There is a feeling of peace here and an earthiness that permeates the soul. It feels so
good to be alive amid such beauty. During the weekends, the crowds are extremely heavy, but
the weekdays have much lighter traffic. Most people arrive with cameras in hand, to capture
that “perfect” photograph of the flowers. Early mornings are good times for picture-taking
because the crowds haven”t yet arrived and the soft light at the beginning of the day makes
for better photographs. Early hours can be nippy, so dress in layers. Springtime can also
be wet in this corner of the world, and the fields are always muddy, so a raincoat and old
shoes or boots are good ideas. An umbrella is useful both for keeping off the rain and for
shading the flowers from the sun or wind while photographing them. Don’t let a little rain
keep you from taking pictures; some of the best photographs that I”ve seen were taken with
raindrops sparkling on the flower petals. Just be sure to keep raindrops off your camera
lens. A tripod is also very useful if you want great pictures, as you may have to frame
your shot and then wait for the breeze to pause before snapping the shutter. Don”t be
afraid to get right down on the ground at the level of the flowers to take your pictures. A
pair of light waterproof pants works for this. Normal peak bloom periods for daffodils is
March 15 to April 15 and for tulips April 1-30. The blossoms are just the byproducts of the
major industry, which is raising bulbs, and they are cut off the stalks as soon as the
bloom starts to fade, much to the disappointment of flower viewers. However, that is
necessary to keep the bulbs healthy. The festival is a community-wide event involving all
of the little towns in the Skagit Valley, and there is much more to see and do than just
visiting the flower fields. Mount Vernon has a street fair, a wonderful salmon barbecue at
Hillcrest Park, arts-and-craft shows, concerts and many other events. Sedro Wolley has the
Woodfest, celebrating its roots in the logging industry. Anacortes, an old oil-refinery
town, has art and quilt shows, as well as a ferryboat to the alluring San Juan Islands. You
won’t want to miss the charming little seaside village of La Conner. Its streets are lined
with art galleries and craft shops. Good restaurants are plentiful, and the seafood is
excellent. You”ll surely want to visit the Skagit County Historical Museum, located at 502
South Fourth Street. Then out along the Bayview-Edison Road, north of town, you”ll find the
Padilla Bay Breazeale Interpretive Center, headquarters for the Padilla Bay National
Estuarine Research Reserve. With its excellent saltwater aquaria, special hands-on room for
children, and bicycle and pedestrian trails, it”s a pleasant place to spend an afternoon.

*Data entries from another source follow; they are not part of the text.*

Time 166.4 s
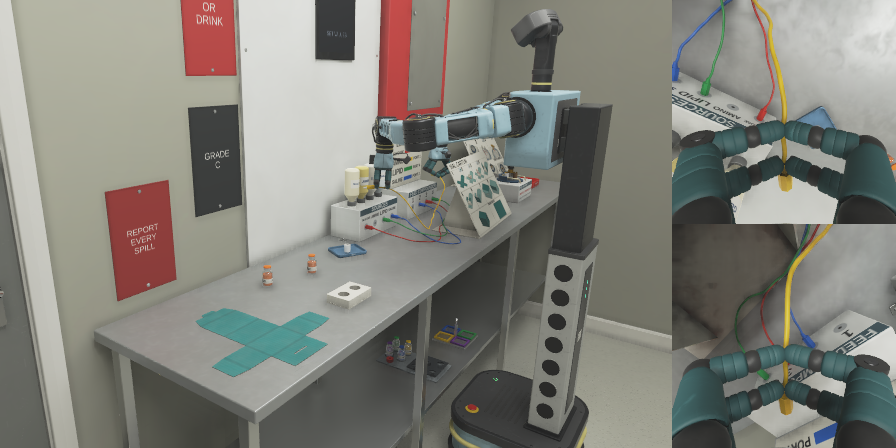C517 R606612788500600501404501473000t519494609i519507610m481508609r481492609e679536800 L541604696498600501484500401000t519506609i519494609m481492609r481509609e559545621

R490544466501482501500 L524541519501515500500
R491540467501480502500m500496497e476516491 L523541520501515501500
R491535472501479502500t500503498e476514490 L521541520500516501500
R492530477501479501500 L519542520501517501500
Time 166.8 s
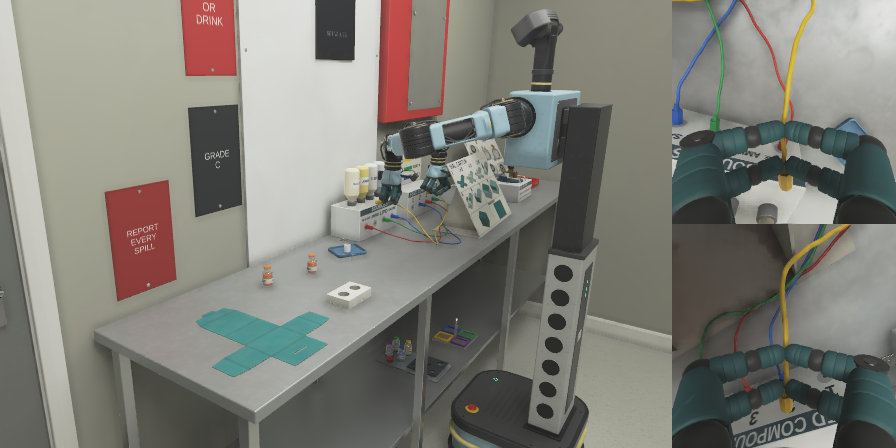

During the winter, bird-watchers delight in the trumpeter swans and snow geese that flock
to the valley. For visitors who like a game of chance, Harrah”s Skagit Valley Casino
provides fun and excitement. Picturesque old inns, motels and campgrounds are plentiful in
the Skagit Valley, but be sure to make reservations, especially during the tulip festival.
The 2001 Trailer Life Directory lists a number of area campgrounds.